Приближались переходные экзамены. Чернышевскому и хотелось попасть поскорее в родной Саратов, и уже жаль было разлучаться с товарищами, с книгами, покидать Петербург, с которым о» успел свыкнуться. Настроение было такое, что хоть и не ехать… Однако он боялся оскорбить этим отца и мать. После долгих раздумий Чернышевский решил положиться на их волю и желание и только твердил им в письмах о больших расходах, связанных с возможностью свидеться лишь на короткое время. Родители все же настойчиво звали его на вакации в Саратов.

Экзамены прошли превосходно. Чернышевский получил полные баллы по всем предметам. Перед окончанием экзаменов он стал собираться в дорогу.

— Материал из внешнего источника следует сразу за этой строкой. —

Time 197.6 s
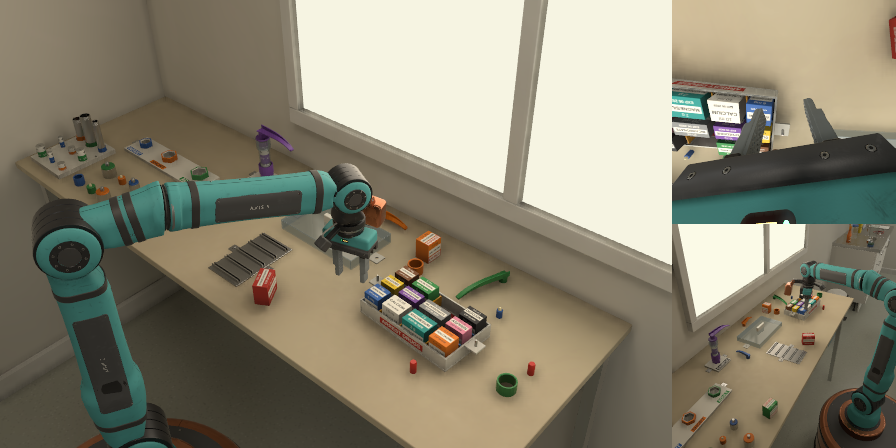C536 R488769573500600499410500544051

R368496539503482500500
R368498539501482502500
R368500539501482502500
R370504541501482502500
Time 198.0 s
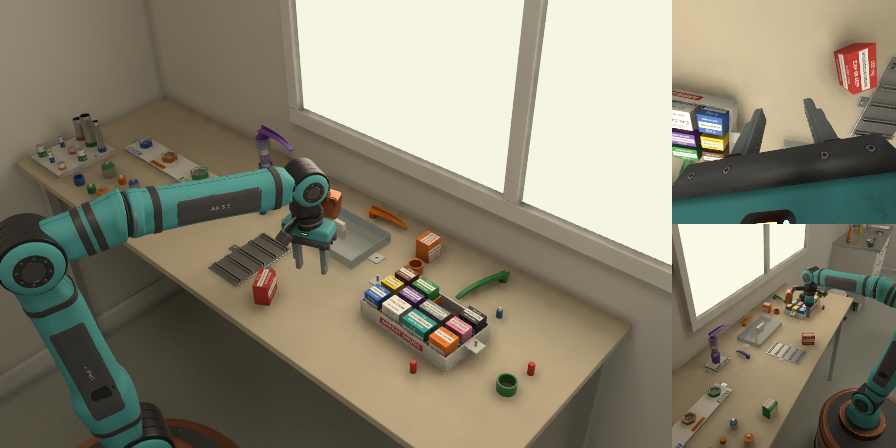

Под вечер 7 июня Чернышевский выехал в дилижансе «четвертого заведения» в Москву. Там он прожил трое суток, поджидая денег из дому, подыскивая попутчика и выправляя подорожную. Попутчиком оказался чиновник, отправлявшийся по казенной надобности в своем экипаже. Путь их лежал через Рязань и Тамбов. В двадцатых числах июня Чернышевский приехал в Саратов.

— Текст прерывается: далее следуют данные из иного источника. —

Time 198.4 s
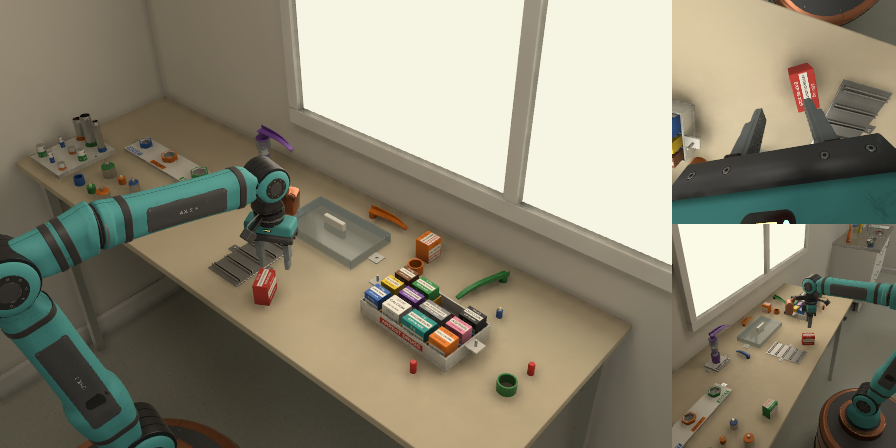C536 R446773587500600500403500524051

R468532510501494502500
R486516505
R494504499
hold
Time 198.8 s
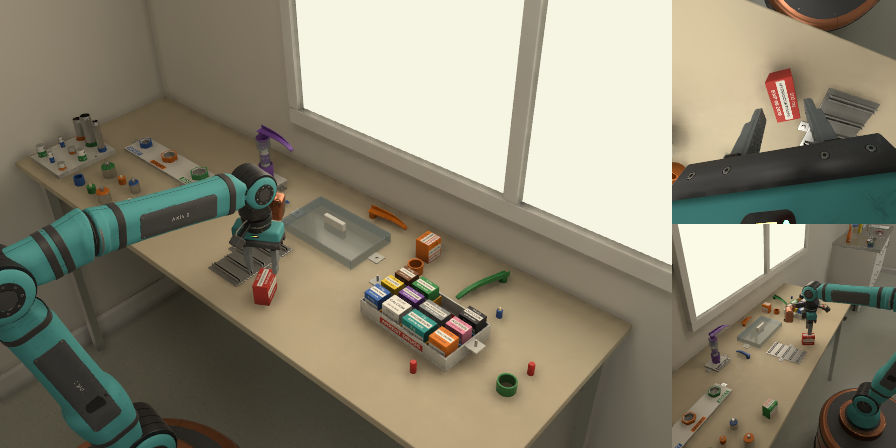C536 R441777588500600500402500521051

IV. Дружба и первое чувство

Второй год пребывания Чернышевского в университете во многом был сходен с первым. Но были и перемены в его быту по возвращении из Саратова: он отделился от Раева. Тот, окончив юридический факультет, получил по протекции место младшего помощника столоначальника и начал медленное, трудное восхождение по ступеням чиновничьей лестницы. Пути их расходились.

Чернышевский нашел урок, стал зарабатывать. Он уже мог теперь мечтать, что будет содержать Сашу Пыпина, когда тот поступит в Петербургский университет. Забот и дел прибавилось; урок, кропотливые занятия славянской филологией отнимали у него немало времени, но душевное состояние было гораздо спокойнее: он перестал думать о том, что обременяет родных. Денежные посылки из Саратова приходили теперь реже, и это радовало Чернышевского.

Убеждение его в том, что университет сам по себе не принесет ему большой пользы, окончательно укрепилось. Некоторые лекции он изредка посещал уже не ради самих лекций, а для того, чтобы профессора присмотрелись к нему и не придирались потом на экзаменах. Зато целыми днями просиживал над книгами в Публичной библиотеке и в Румянцевском музеуме.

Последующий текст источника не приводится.